3.2 Kernel methods

3.2.1 Nadaraya–Watson kernel smoothing

The section before introduced the basic idea of nearest neighbor smoothing using a fixed number of neighbors. A very similar idea is to use a fixed neighborhood, \(B_i\), say, around \(x_i\). This leads to the estimator \[\hat{f}_i = \frac{\sum_{j=1}^n y_j 1_{B_i}(x_j)}{\sum_{j=1}^n 1_{B_i}(x_j)},\] which is simply the average of the \(y\)-s for which the corresponding \(x\)-s fall in the neighborhood \(B_i\) of \(x_i\). Note that contrary to the nearest neighbor estimator, the denominator now also depends on the \(x\)-s.

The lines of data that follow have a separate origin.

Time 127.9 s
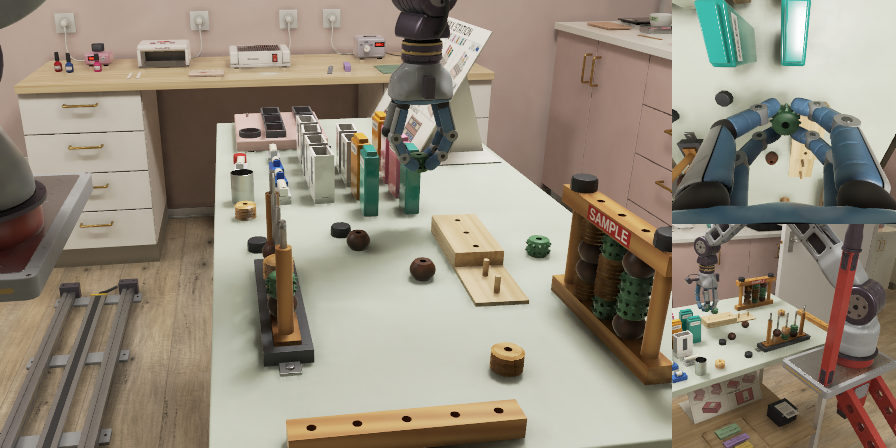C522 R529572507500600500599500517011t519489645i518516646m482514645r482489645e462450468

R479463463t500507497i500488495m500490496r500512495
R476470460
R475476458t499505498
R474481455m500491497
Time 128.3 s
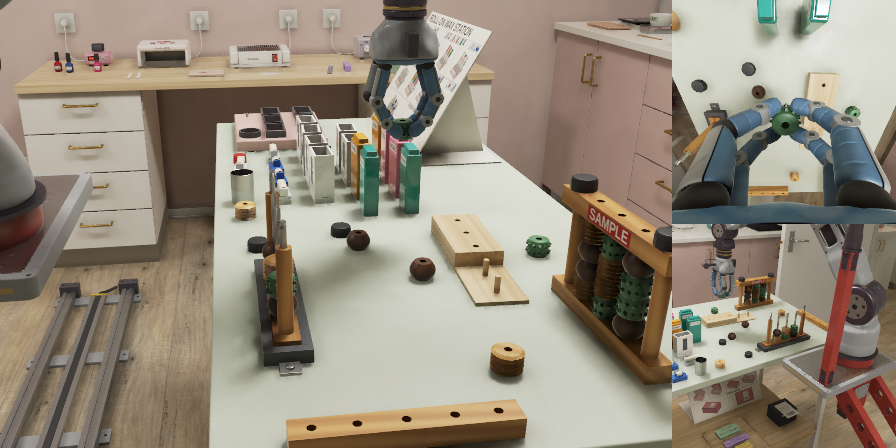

In a metric space the natural choice of \(B_i\) is the ball, \(B(x_i, h)\), around \(x_i\) with some radius \(h\). In \(\mathbb{R}\) with the usual metric (or even \(\mathbb{R}^p\) equipped with any norm-induced metric) we have that
\[1_{B(x_i, h)}(x) = 1_{B(0, 1)}\left(\frac{x - x_i}{h}\right),\] thus since \(B(0, 1) = [-1, 1]\) in \(\mathbb{R}\) \[\hat{f}_i = \frac{\sum_{j=1}^n y_j 1_{[-1, 1]}\left(\frac{x_j - x_i}{h}\right)}{\sum_{l=1}^n 1_{[-1, 1]}\left(\frac{x_l - x_i}{h}\right)}.\] This nonparametric estimator of the conditional expectation \(E(Y \mid X = x_i)\) is closely related to the kernel density estimator with the rectangular kernel, see Section 2.2, and just as for this estimator there is a natural generalization allowing for arbitrary kernels instead of the indicator function \(1_{[-1, 1]}\).

With \(K : \mathbb{R} \mapsto \mathbb{R}\) a fixed kernel the corresponding kernel smoother with bandwidth \(h\) becomes \[\hat{f}_i = \frac{\sum_{j=1}^n y_j K\left(\frac{x_j - x_i}{h}\right)}{\sum_{l=1}^n K\left(\frac{x_l - x_i}{h}\right)}.\] This smoother is known as the Nadaraya–Watson kernel smoother or Nadaraya–Watson estimator. See Exercise 3.1 for an additional perspective based on bivariate kernel density estimation.

The Nadaraya–Watson kernel smoother can be implemented in much the same way as the kernel density estimator, and the run time will inevitably scale like \(O(n^2)\) unless we exploit special properties of the kernel or use approximation techniques such as binning. In this section we will focus on implementing bandwidth selection rather than the kernel smoother itself. The basic kernel smoothing computation is also implemented in the ksmooth function from the stats package.

f_hat <- ksmooth(
  Nuuk_year$Year, 
  Nuuk_year$Temperature, 
  kernel = "normal",
  bandwidth = 10, 
  x.points = Nuuk_year$Year
)
p_Nuuk + geom_line(aes(y = f_hat$y), color = "blue")
Nadaraya–Watson kernel smoother of the annual average temperature in Nuuk computed using `ksmooth` with the Gaussian kernel and bandwidth 10.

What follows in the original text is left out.